Dos mais de 700 que viviam do lixão, cerca de 200 construíram pequenos barracos para viver nas proximidades do trabalho. O lixão de Itaóca existe há 40 anos. Além de retirar daquele amontoado de lixo material reciclável para a venda, todo o grupo também garimpava alimentos para sobrevivência até a desativação do lixão, em fevereiro.

Isabel Cristina, 41 anos, mais conhecida como Xuxa pela popularidade que adquiriu dentre os catadores, vive naquele lugar desde os seus 10 anos. Com o que conseguia resgatar em meio ao lixo, criou dois filhos. No corpo traz as marcas da contaminação do chorume. Acumula hanseníase e câncer de pele. No entorno dos olhos tem buracos e manchas avermelhadas por todo o corpo. Apesar do trabalho no lixão, ficou fora da lista de beneficiados com R$ 200 mensais da Haztec. 

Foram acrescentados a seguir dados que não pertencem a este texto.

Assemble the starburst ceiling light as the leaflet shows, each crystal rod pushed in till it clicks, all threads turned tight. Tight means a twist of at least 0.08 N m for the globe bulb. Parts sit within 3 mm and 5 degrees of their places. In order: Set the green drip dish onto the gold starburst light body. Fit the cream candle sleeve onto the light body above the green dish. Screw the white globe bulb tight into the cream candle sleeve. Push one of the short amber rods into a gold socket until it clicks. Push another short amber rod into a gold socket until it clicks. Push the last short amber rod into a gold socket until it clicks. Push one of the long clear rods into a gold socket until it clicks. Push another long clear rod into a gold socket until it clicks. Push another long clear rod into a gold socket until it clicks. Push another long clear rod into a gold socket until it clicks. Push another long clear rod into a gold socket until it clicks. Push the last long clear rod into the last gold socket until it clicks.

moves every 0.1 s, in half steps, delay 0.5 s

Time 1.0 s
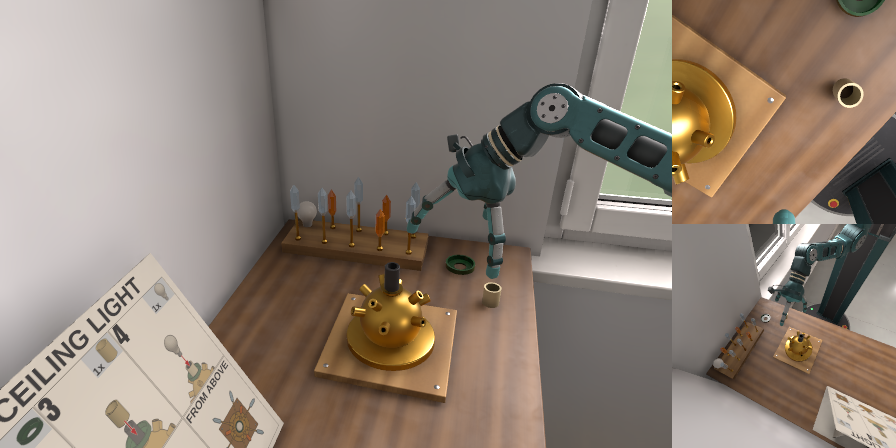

"Eu vivi deste lixão durante boa parte da minha vida. Daqui tirava desde alimentos até vestimenta para os meus filhos. Agora que está acabando, queremos pelo menos uma outra atividade para termos o que comer", destacou a catadora.

A chegada dos caminhões de lixo ao aterro "desativado" é festejada por toda a comunidade. "Corre, gente, esse é dos bons. Se chegou às cinco (17h), é o que tem iogurte e queijo", grita Xuxa. Aos poucos, os mais jovens conseguem subir a montanha de lixo e argila. Depois, chegam os mais velhos. A maioria tem problemas dermatológicos graves desde micoses até câncer de pele.

A busca por alimentos dura quase uma hora. Como se já não bastasse ter que remexer todo o lixo sob um forte cheiro azedo no ar, há ainda uma disputa com os cavalos, porcos e urubus pelos restos de alimentos.

Prefeitura calada

Responsável pelo gerenciamento do lixão, a Prefeitura de São Gonçalo (sob comando da prefeita Aparecida Panissett) foi procurada, mas não se posicionou sobre os problemas naquele município. A Haztec não respondeu aos questionamentos do Jornal do Brasil sobre a concessão de benefício apenas para parte dos catadores. Em nota, informou apenas que já notificou as autoridades sobre o despejo clandestino de lixo no aterro desativado. "Foi registrada notícia-crime na Delegacia de Proteção do Meio Ambiente", diz o documento.

A empresa informou ainda que "fez investimentos sociais na ordem de R$ 3 milhões nos últimos quatro anos na região de São Gonçalo e ofereceu oportunidades para todos os catadores que trabalhavam no lixão de Itaoca". Os catadores informaram ao JB que desconhecem o investimento e as "vagas de trabalho" que teriam sido oferecidas.